On March 27, David Rollins, a Rule 5 pitcher for the Seattle Mariners, was suspended 80 games after testing positive for stanozolol. In the prior year, MLB suspended five others – all minor leaguers – for the same. If it seemed odd at the time that a dangerous and easily detectable anabolic steroid would be discovered in Rollins’ system, we were just getting started. Within two weeks, MLB announced the suspensions of three more pitchers – big leaguers Arodys Vizcaino, Ervin Santana and Jenrry Mejia – for stanozolol.

That’s nine in a year, all pitchers, eight of them from the Dominican Republic along with Rollins, a Texan who played winter ball in the offseason but in Puerto Rico, not the Dominican Republic.

And here we thought stanozolol – a bodybuilder’s drug, a horse drug, an IQ test drug – had gone out with pay phones.

The folks at MLB have noticed, of course. Did four players take stanozolol and four get caught? Did 104 take stanozolol and four get caught? We’d be naïve to think there weren’t another Biogenesis (or 10) out there, and we also know drug regulations in the Dominican are somewhat more lax, but that doesn’t explain why an established big leaguer – Santana, for one – would, for all purposes, slap a big, red “S” on his forehead, walk into training camp and pee in a cup. Did he think he wouldn’t get caught? Was a supplement tainted? Do we suppose each of the four recent positives took stanozolol a single time – intentional or otherwise – and got popped?

MLB says it is investigating and that it has yet to discover a common thread, other than, “Really? Stanozolol?” And here we go again.

Picking up the pace
In spite of a full-on, nationally televised Red Sox-Yankees series, the average length of a nine-inning game is down eight minutes from last season, from 3:02 to 2:54 over the first week, the commissioner’s office said Monday.

Hitters have been hustled into the box and at least 10 have received warning letters for violations of the pace-of-play initiative.
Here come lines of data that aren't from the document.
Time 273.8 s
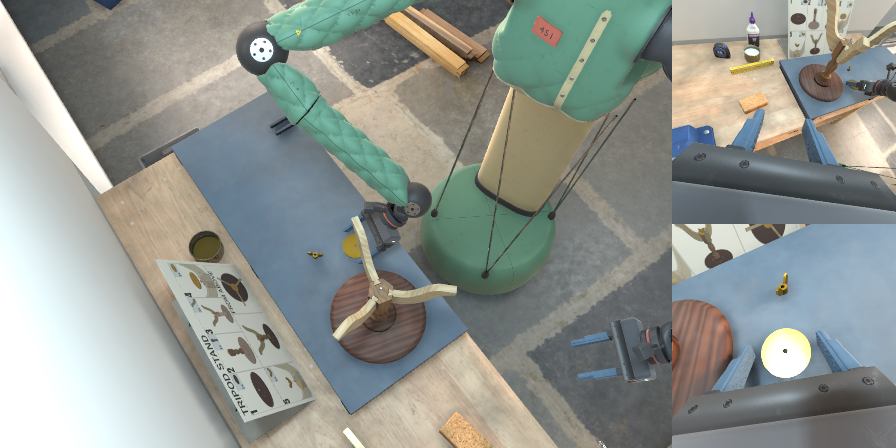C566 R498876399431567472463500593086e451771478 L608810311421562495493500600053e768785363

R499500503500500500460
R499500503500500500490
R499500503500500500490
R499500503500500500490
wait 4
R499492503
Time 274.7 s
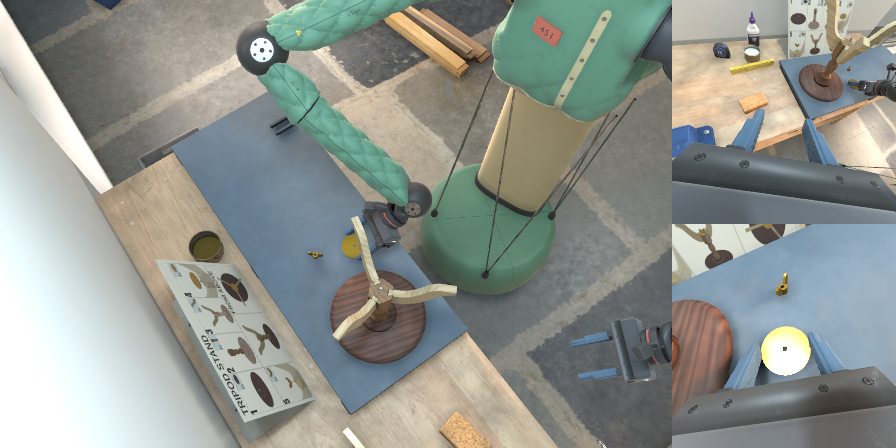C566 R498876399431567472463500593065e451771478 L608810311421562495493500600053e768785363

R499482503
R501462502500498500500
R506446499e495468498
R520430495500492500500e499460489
Next, if we could keep some pitchers from circling the mound after every pitch, we’d be getting somewhere.

Pair of surprises
Not that long ago, the Toronto Blue Jays’ bullpen seemed a reasonable candidate to undermine the Toronto Blue Jays’ season. Aaron Sanchez was needed in the rotation after the Marcus Stroman injury, Brett Cecil had a spring shoulder issue, Steve Delabar was optioned out, and the real depth was in a pair of 20-year-old right-handers who’d topped out last year in A-ball and probably would return there to start 2015.
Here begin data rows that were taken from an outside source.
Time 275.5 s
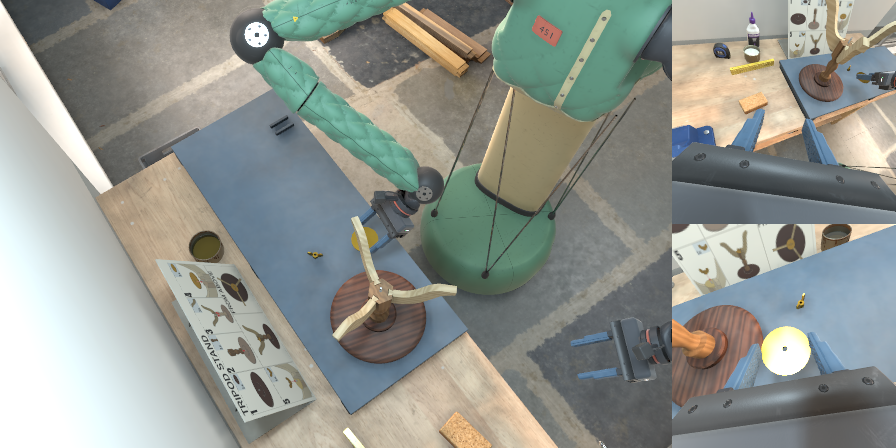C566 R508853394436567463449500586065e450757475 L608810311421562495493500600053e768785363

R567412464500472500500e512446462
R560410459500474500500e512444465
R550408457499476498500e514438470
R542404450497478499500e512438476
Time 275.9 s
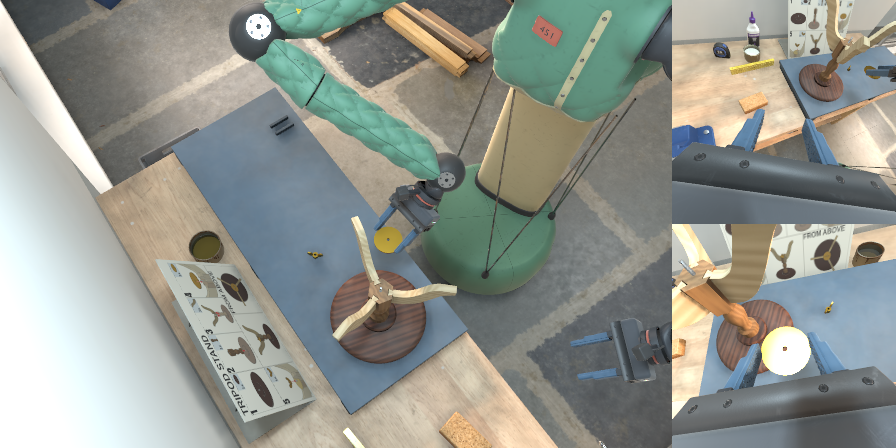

Well, meet Miguel Castro and Roberto Osuna, who were both born in the mid-’90s, who both throw at least that hard, and who’ve so far accounted for seven scoreless innings and two saves (from Castro) and three holds (two from Osuna) in six games.
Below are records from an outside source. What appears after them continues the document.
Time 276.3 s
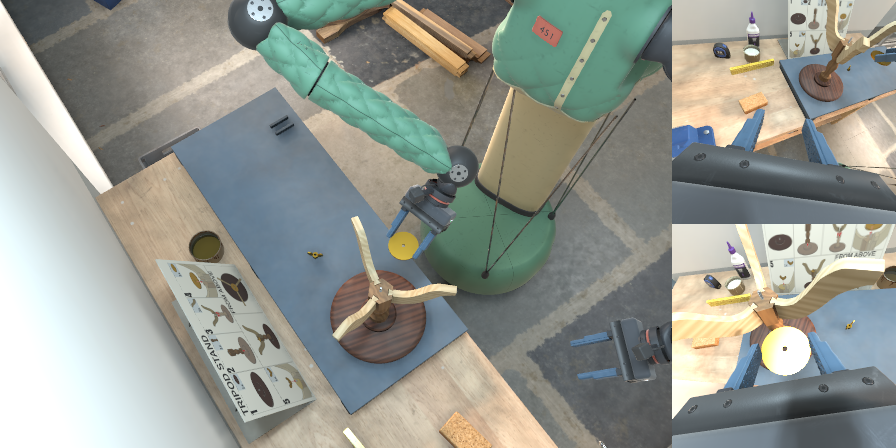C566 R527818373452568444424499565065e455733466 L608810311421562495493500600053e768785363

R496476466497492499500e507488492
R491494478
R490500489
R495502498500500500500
They are close friends with similar backstories. Osuna was signed out of Mexico when he was 16; Castro out of the Dominican Republic when he was 17. With his signing bonus, Osuna bought his mother a house and put his siblings through school. With his, Castro bought his father prostate surgery and himself braces.

Sticking around
The Detroit Tigers were too old and the Kansas City Royals were too fluky, and yet the Tigers pasted the Minnesota Twins and Cleveland Indians, and the Royals did the same to the Chicago White Sox and Los Angeles Angels through the first week. The only gimme in there would seem to be the Twins (whom the Tigers outscored 22-1 in three games), while the Royals reprised their division series against the Angels precisely, winning two close ones and then hammering C.J. Wilson for the kill shot.

The overlap? Hit and win.

Over six games, the Tigers OPSed a league-leading .983 and scored 47 runs. The Royals had a .936 OPS and scored 40.

And what’s gotten into the AL West, in tiny sample size division? Only the Oakland A’s were in the top 23 in batting, and none has played a cold-weather game yet.

And pitch and win.

Tigers pitchers did not allow a home run in the first week (the Pittsburgh Pirates hit three against them Monday afternoon in Pittsburgh), and Royals relievers didn’t allow a run in 16 1/3 innings.

He’ll be here soon
Kris Bryant was batting .381 with two homers, seven RBI and a 1.089 OPS at Triple-A Iowa through Sunday, while Chicago Cubs third basemen were batting .143 with one home run, one RBI and a .536 OPS.

And it was still the right thing to do.